Two classes will compete in the 2021 event; the high-performance, foiling, IMOCA 60 class and the one-design VO65 class which produced such close, compelling racing in the last two editions of the race.
Entries in the IMOCA 60 class are competing for the overall race title while crews racing the VO65s will chase the first ever Youth Challenge Trophy, as a majority of the 10 sailors on the boat will need to be under 30 years of age, with a minimum of three sailors under the age of 26.
Every team in the race, in both IMOCA and VO65 classes, will be required to have female sailors on board through various crew configuration options.
“These rules will ensure opportunities for the best athletes in the sport of sailing to take part in our event,” said Richard Brisius, the President of the race organising body. “At the same time, we are opening a wider door for sailors to compete in one of our sport’s pinnacle events earlier in life through the Youth Challenge Trophy.
“We are also committed to further developing the ground-breaking sustainability programme launched in the last edition of the race. Sustainability guidelines will be issued to all teams, stopover cities and stakeholders as we build on the strong foundation laid over the past several years.”
The switch to the foiling IMOCA 60 class adds a high-performance and design aspect to the race after the last two editions of one-design racing, where all boats were identical. This shift means the teams will be pushing the envelope of technology with boats that foil above the water at extremely high speeds.

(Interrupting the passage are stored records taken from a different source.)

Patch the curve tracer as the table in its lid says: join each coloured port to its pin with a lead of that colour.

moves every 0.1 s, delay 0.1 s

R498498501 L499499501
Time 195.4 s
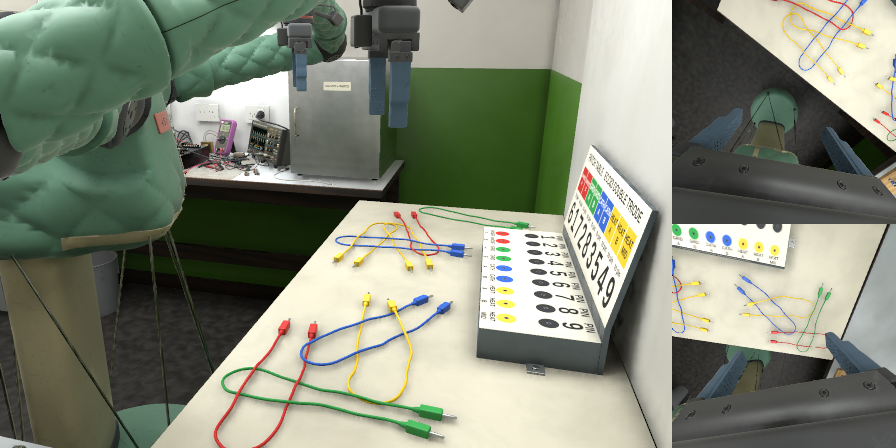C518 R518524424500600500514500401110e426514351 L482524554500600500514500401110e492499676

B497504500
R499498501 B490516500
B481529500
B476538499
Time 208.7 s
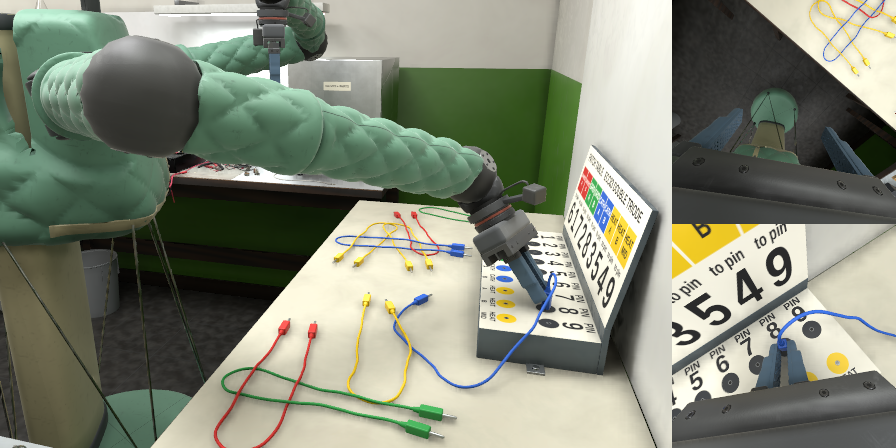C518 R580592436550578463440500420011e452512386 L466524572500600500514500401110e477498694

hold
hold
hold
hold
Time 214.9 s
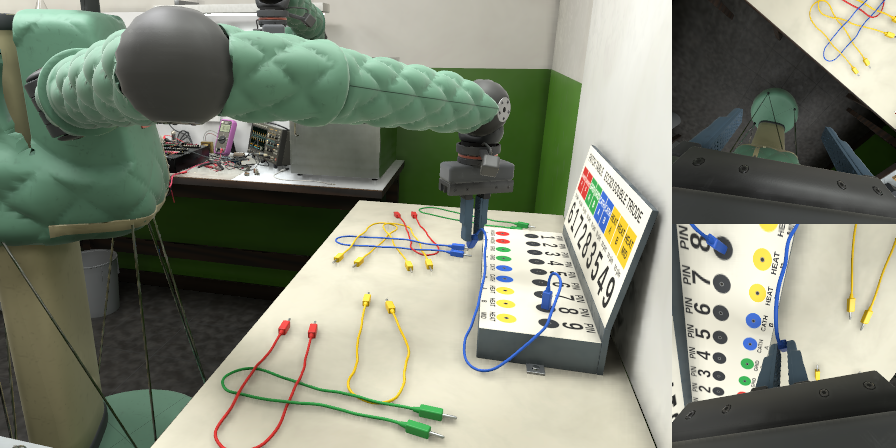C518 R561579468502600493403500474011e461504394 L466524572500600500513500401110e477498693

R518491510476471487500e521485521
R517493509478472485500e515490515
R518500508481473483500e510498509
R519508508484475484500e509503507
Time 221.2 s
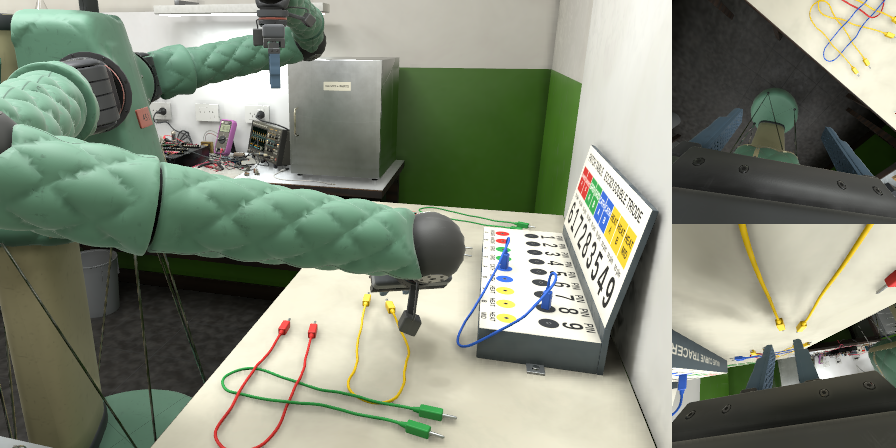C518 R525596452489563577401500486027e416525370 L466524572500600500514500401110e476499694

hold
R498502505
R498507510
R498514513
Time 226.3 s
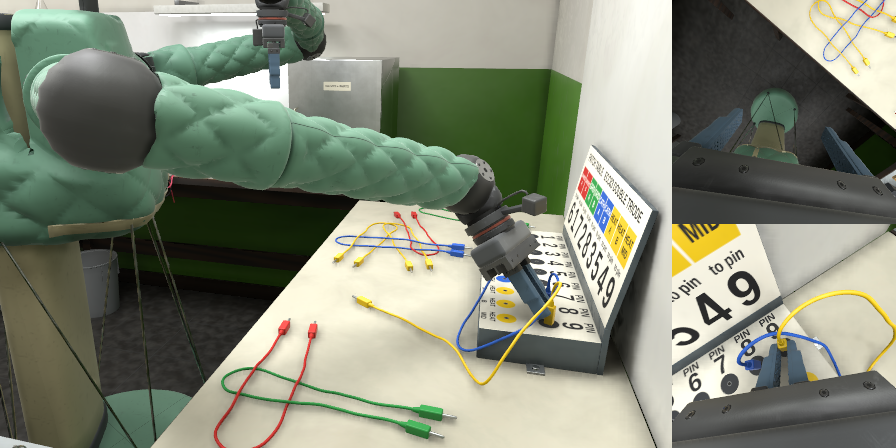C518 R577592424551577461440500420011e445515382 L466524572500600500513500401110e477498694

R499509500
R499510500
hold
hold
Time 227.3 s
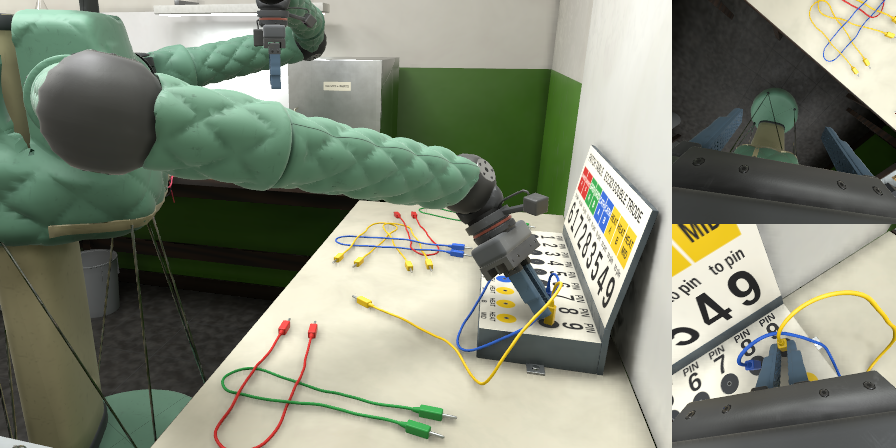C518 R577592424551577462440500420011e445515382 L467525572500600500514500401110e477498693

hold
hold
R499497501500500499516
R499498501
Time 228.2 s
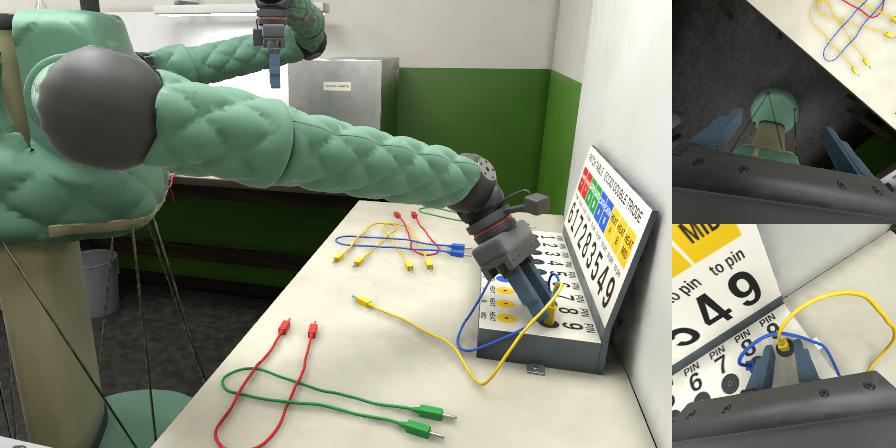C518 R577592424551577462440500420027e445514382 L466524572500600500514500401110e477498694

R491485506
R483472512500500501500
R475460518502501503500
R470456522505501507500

“Historically, design and performance breakthroughs have been an important component of success in this race since 1973,” said co-President Johan Salén. “The IMOCA 60 class is at the cutting edge of technology for offshore monohulls and the sailors and designers will be chasing every technical advantage they can find.”
As the race evolves to its next iteration its power to inspire is as great as ever.
“Our sport is unique as our athletes compete not just against each other but the race takes our crews to some of the most remote places in the world,” Brisius noted. “Our sailors place their competitive pride on their line and form life-long bonds through the experiences they share and the challenges they meet together. The athletes in our sport have a determination and belief in each other that transcends sport and speaks to all of us.”
Getting that story off the boat and to the race fans will once again fall to the role of the on board reporter, who will be on each boat, tasked with bringing the story home in video, photos, audio and text.
The release of the first version of the Preliminary Notice of Race is another step in defining the 2021 edition of the race. Consultation with key stakeholders is welcomed before opening for entries in December.
“This marks the first of many steps in our new journey to create a great opportunity for our IMOCA sailors. We look forward to continuing our work with the race organisers to build a fantastic event,” said Antoine Mermod, the President of IMOCA.
Over the coming weeks and months, more information will be released, including details on the race route, the IMOCA class rule for fully crewed races, and new sustainability initiatives that build on the award-winning programme introduced in the last race.